Markov state models
(MSMs) based on molecular dynamics (MD) simulations
are routinely employed to study protein folding, however, their application
to functional conformational changes of biomolecules is still limited.
In the past few years, the field of computational chemistry has experienced
a surge of advancements stemming from machine learning algorithms,
and MSMs have not been left out. Unlike global processes, such as
protein folding, the application of MSMs to functional conformational
changes is challenging because they mostly consist of localized structural
transitions. Therefore, it is critical to properly select a subset
of structural features that can describe the slowest dynamics of these
functional conformational changes. To address this challenge, we recommend
several automatic feature selection methods such as Spectral-OASIS.
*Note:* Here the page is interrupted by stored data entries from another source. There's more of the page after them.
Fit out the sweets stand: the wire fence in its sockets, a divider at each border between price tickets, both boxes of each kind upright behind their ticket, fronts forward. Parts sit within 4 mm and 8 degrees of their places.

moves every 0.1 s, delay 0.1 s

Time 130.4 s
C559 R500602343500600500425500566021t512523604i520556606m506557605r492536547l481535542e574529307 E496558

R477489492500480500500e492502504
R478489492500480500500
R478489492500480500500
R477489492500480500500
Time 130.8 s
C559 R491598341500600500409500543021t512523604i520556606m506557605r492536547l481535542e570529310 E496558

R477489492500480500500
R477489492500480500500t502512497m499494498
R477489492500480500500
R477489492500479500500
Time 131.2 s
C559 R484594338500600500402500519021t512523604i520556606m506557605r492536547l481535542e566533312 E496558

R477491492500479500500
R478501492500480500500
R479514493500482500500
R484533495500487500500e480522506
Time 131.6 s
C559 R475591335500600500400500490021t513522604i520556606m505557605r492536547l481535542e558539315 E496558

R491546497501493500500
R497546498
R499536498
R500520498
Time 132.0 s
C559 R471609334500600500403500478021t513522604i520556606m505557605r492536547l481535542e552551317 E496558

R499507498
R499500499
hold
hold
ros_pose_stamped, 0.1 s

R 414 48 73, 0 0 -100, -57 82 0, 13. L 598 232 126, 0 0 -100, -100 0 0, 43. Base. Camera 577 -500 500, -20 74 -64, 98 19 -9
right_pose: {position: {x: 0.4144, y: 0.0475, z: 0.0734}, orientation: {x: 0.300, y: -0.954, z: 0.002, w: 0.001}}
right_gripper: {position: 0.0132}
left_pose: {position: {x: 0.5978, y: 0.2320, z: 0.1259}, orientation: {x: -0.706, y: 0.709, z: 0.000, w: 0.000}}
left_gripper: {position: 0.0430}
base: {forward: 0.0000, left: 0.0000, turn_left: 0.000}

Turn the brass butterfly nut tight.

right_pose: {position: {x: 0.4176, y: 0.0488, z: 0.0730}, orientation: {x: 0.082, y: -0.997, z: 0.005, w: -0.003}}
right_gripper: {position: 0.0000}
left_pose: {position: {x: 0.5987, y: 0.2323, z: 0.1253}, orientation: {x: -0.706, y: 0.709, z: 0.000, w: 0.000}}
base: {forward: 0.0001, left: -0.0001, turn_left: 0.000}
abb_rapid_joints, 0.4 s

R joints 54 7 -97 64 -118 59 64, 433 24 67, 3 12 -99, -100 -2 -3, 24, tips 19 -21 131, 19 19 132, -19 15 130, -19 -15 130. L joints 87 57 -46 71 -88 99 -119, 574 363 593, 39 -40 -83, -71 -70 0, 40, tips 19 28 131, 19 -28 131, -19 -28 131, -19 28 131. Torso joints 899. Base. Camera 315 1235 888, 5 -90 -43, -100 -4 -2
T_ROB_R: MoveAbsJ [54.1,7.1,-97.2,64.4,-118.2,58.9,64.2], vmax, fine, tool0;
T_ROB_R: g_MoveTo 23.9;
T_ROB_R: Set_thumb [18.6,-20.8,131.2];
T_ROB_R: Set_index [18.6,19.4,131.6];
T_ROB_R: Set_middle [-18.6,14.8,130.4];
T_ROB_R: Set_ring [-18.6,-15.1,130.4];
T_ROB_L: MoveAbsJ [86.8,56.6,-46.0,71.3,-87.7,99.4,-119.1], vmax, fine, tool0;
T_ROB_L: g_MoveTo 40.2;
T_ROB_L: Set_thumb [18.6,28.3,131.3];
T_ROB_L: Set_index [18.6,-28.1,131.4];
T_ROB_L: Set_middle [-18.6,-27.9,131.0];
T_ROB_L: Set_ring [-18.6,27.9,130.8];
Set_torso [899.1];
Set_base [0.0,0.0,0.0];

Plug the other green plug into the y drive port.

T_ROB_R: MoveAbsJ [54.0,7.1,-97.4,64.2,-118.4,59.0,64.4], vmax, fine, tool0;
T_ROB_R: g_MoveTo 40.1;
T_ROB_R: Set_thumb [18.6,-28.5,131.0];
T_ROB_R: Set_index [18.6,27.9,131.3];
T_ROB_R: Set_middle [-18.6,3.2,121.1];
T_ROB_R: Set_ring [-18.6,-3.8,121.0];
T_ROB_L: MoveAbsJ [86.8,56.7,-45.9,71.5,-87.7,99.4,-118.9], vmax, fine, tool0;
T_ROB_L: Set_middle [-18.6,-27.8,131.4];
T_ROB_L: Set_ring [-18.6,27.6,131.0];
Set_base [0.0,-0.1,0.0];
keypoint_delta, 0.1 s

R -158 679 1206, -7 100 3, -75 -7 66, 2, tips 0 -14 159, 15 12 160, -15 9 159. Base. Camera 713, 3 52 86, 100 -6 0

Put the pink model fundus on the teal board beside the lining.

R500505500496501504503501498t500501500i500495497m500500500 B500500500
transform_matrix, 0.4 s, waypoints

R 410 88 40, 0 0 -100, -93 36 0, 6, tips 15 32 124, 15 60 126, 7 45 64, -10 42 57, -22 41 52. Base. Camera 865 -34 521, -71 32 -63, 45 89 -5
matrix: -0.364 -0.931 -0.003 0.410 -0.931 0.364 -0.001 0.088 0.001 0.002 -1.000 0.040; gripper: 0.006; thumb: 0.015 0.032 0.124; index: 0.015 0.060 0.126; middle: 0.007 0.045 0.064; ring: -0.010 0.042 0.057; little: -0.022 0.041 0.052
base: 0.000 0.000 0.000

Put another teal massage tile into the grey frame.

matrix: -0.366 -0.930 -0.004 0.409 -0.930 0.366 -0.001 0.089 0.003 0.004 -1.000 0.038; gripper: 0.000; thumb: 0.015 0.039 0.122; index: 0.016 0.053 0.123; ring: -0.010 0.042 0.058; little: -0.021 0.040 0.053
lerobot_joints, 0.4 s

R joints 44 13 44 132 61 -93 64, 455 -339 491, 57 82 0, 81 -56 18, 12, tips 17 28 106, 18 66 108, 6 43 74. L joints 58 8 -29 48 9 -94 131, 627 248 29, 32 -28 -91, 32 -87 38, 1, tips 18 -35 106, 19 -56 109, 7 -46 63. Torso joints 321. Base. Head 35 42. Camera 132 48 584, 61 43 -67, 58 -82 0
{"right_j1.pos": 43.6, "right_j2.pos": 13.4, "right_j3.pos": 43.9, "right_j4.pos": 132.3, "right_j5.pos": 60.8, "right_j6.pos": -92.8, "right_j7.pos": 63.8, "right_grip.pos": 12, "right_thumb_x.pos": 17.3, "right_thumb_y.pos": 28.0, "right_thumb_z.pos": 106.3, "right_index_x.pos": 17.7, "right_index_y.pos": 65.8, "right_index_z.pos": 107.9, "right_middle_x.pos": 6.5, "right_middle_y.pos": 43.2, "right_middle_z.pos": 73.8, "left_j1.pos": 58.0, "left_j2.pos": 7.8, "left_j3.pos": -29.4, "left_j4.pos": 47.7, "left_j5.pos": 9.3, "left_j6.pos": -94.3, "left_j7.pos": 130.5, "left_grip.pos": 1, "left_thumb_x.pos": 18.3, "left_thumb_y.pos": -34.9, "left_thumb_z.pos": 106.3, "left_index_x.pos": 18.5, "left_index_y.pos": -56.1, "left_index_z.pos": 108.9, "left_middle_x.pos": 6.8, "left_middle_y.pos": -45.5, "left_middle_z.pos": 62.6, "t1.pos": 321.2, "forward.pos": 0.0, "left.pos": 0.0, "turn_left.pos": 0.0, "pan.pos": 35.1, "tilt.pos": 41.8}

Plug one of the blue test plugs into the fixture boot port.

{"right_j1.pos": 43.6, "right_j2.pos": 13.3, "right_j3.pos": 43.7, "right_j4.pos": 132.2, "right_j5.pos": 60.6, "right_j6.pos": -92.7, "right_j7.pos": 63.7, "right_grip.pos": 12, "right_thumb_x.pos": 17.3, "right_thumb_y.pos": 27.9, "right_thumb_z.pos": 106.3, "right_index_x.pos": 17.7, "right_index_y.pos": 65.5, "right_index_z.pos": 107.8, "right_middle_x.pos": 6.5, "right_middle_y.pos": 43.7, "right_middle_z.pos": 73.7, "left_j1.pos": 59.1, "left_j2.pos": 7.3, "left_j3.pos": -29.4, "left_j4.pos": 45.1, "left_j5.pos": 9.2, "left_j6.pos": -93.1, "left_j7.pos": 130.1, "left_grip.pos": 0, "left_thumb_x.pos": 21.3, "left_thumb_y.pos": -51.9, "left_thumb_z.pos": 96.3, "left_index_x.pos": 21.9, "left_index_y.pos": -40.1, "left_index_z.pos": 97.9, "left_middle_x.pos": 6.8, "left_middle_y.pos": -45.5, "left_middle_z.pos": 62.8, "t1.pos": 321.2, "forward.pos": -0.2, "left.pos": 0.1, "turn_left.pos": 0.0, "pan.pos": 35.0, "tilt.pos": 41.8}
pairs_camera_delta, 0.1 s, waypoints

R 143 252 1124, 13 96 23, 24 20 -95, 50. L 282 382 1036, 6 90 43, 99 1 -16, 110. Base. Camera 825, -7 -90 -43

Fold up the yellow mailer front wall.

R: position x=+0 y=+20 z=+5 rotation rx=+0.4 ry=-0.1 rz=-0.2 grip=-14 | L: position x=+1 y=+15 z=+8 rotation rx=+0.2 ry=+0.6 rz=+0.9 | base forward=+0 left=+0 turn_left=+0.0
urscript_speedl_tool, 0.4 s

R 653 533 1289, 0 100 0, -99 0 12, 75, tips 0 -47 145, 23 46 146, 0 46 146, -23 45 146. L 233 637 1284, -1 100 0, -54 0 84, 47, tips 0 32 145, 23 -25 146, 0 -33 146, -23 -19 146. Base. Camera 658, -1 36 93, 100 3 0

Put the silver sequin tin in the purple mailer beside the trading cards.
To identify states in MSMs, the chosen features can be subject to
dimensionality reduction methods such as TICA or deep learning based
VAMPNets to project MD conformations onto a few collective variables
for subsequent clustering. Another challenge for the application of
MSMs to the study of functional conformational changes is the ability
to comprehend their biophysical mechanisms, as MSMs built for these
processes often require a large number of states. We recommend the
recently developed quasi-MSMs (qMSMs) to address this issue. Compared
to MSMs, qMSMs encode the non-Markovian dynamics via the generalized
master equation and can significantly reduce the number of states.
As a result, qMSMs can be built with a handful of states to facilitate
the interpretation of functional conformational changes. In the wake
of machine learning, we believe that the rapid advancement in the
MSM methodology will lead to their wider application in studying functional
conformational changes of biomolecules.